レベル9のスキル段階 その2


「コミュニケーション能力の到達レベルがあるとしたらどうなっているのだろう」と考えたことはありますか?

これを伊東聰流に整理してみたのがこちら。



■方向
コミュニケーションのキャッチボールができるか。

・双方向
お互いの意思疎通が容易にできる


・一方向
お互いの意思疎通ができない、難しい

■力関係
意思疎通に強者/弱者の関係が生じないか。

・対等
お互いが相手に気を使うことも少なく意思疎通ができること


・主従
コミュニケーションスキルの高いほうが低いほうへ配慮しないと意思疎通ができない

■言葉力
その言葉が母国語かどうか

・native-native
母国語同士の会話
たとえば日本人同士の日本語会話


・非native-非native
第二外国語同士の会話
たとえばエジプト人の英語と日本人の英語


・非native-native
たとえばイギリス人の母国語英語と日本人の第二外国語英語


・音声言語不可
手話やその他の非言語ツールによる依存が高い

■レベル0〜9
コミュニケーションスキルのレベル。
通常ビジネスでいうコミュニケーションスキルはレベル5を出発点とする。
学校教育で教えるいわれたとおりの「答え」を答えるレベルはレベル5。
レベル4以下は「まともにコミュニケーションが成立しない」と判断されてしまうレベル。
私の私見ではレベル6以上はないと
「人間関係がうまくいかず職を転々とし・・・」が非常に発生しやすい。
それはなぜかは後日解説します…。
だが、現実にはレベル6以上はその人の自発的な啓蒙訓練に依存している。

レベル0の遷延性意識障害とはいわゆる「植物状態」のことです。
当然、話をすることも喜怒哀楽の感情の交流をすることもできないレベルです。
なぜこのレベルを設定したかの解説は明日。


「コミュニケーションがとれている」と感じる理想の条件は以下のとおりです。

1.コミュニケーションの参加者が無意識の状態を保持できること
2.コミュニケーションの参加者全員が満足すること
3.なにかを「配慮した」時点でこの関係性はくずれる

コミュニケーションの究極のゴールはレベル9の「win-win」の関係です。
全員が満足して合意形成できることです。
通常「健常者」が当たり前としてしまうレベルです。


レベル8の「やくざ式」というのは「目的のために手段を選ばない」コミュニケーションです。
win-win」との共通点は「人間心理」をしっかりおさえて行われることです。
当然、言葉のやりとりには裏に隠されたふくみや真意が隠されております。
「文字通り解釈してはいけない」コミュニケーションです。
win-win」との相違は「力関係、勝ち負け」があるかどうか、です。
目的を果たすことはできますが、相手の感情にしこりが残ることもあります。


上記2つのコミュニケーションが存在することが理解できないと、「甘い」「世間知らず」という評価をうけます。
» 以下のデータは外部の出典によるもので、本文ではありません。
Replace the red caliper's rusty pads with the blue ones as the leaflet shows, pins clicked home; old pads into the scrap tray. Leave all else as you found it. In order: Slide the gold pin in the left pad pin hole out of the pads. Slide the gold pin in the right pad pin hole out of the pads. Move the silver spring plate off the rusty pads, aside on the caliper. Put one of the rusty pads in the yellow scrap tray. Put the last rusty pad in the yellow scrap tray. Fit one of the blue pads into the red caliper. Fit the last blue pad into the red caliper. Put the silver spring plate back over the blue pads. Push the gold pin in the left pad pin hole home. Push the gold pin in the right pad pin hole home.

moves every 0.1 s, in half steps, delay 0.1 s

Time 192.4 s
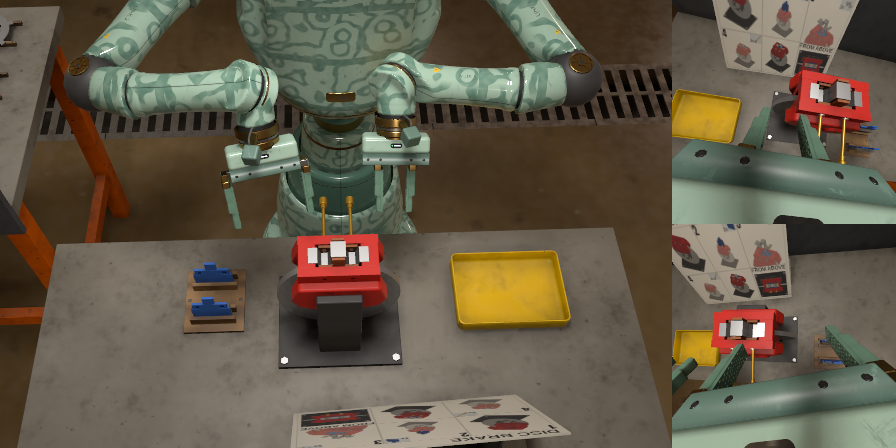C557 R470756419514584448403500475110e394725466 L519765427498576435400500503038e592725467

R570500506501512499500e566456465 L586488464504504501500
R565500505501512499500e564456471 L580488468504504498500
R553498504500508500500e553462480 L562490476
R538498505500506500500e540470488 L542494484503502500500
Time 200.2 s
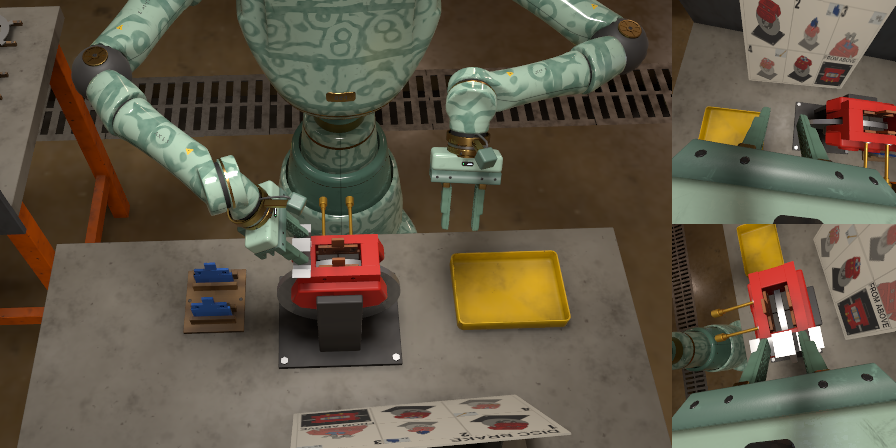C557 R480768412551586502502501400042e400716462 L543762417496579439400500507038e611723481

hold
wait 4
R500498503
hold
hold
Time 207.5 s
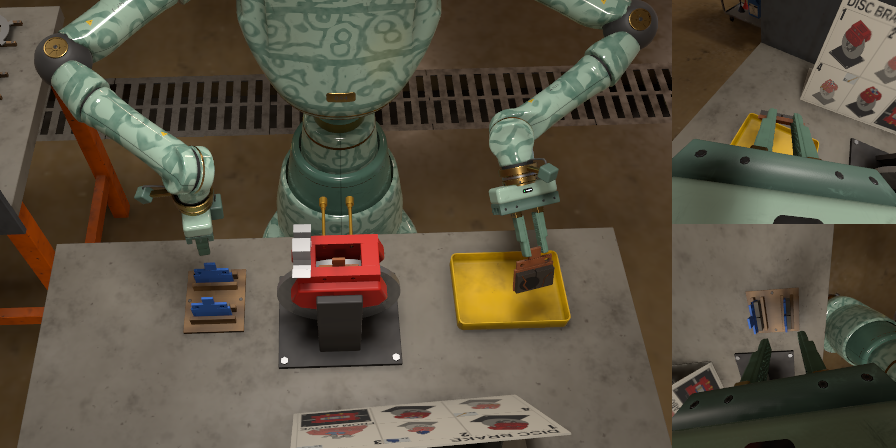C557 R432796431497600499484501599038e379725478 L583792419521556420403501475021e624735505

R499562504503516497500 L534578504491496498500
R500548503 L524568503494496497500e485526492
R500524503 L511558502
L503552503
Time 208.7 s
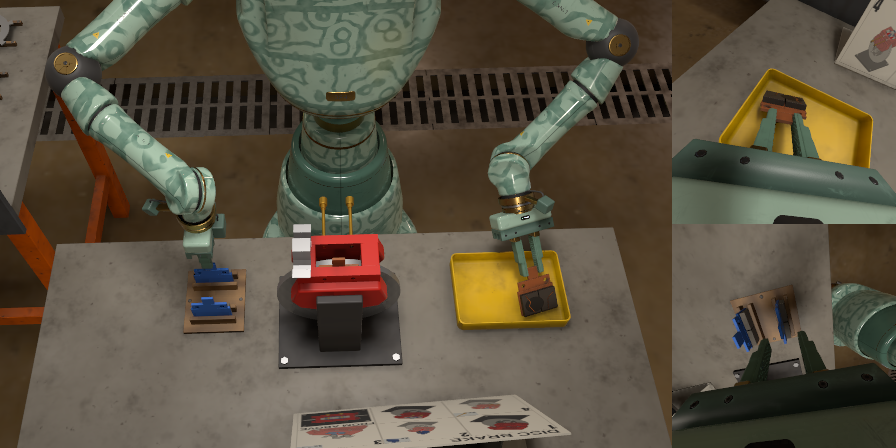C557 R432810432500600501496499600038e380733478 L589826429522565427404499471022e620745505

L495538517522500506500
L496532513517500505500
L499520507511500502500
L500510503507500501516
レベル7の質問力、これはあいまいな概念を共有できる形にするのに必要なスキルです。
また相手のコミュニケーションを制御することもできます。
最低でもこれを知らないと「ずるい人」につけこまれて搾取されることになります。


レベル6は「いわゆる話の聞き方」です。
これができないと「話にならない」ということになります。


レベル5はいわゆる学校教育で鍛えられる能力です。
ここまでは学校で鍛えられます。
私は普通学級でも特別支援学級でもコミュニケーションがひとつのカリキュラムとして教えられないことに強い憤りを感じております。


確かに通常はレベル6〜は生活、人生の中で鍛えられていくのかもしれません。


しかし「コミュニケーション能力に障害をもつ」人たちが理解できるのはレベル5であればこの世、この社会は理不尽の塊に満ちております。大学までは優秀だったのに社会人になってオチこぼれます。「なぜ『仕事ができない』のか」理解できないまま、人生をスポイルしていくのです。


やがてその負のエネルギーは社会全体に向かっていきます。


せめて知識の上だけでも「やくざ式」「win-win」のコミュニケーションレベルがあることを知ることができれば、「世の中にはそういうことがあるんだ」と世の中との向き合い方が楽になったかもしれない。


「だまされたり」「裏切られたり」「搾取されたり」「利用されたり」する原因が推測できるだけでもかなりのことが変わります。原因がわかれば対策をうてます。


「自分をディスカウントする必要もなくなる」。
人間を信じる力を保持することもできます。


私にはそう思えてならないのです。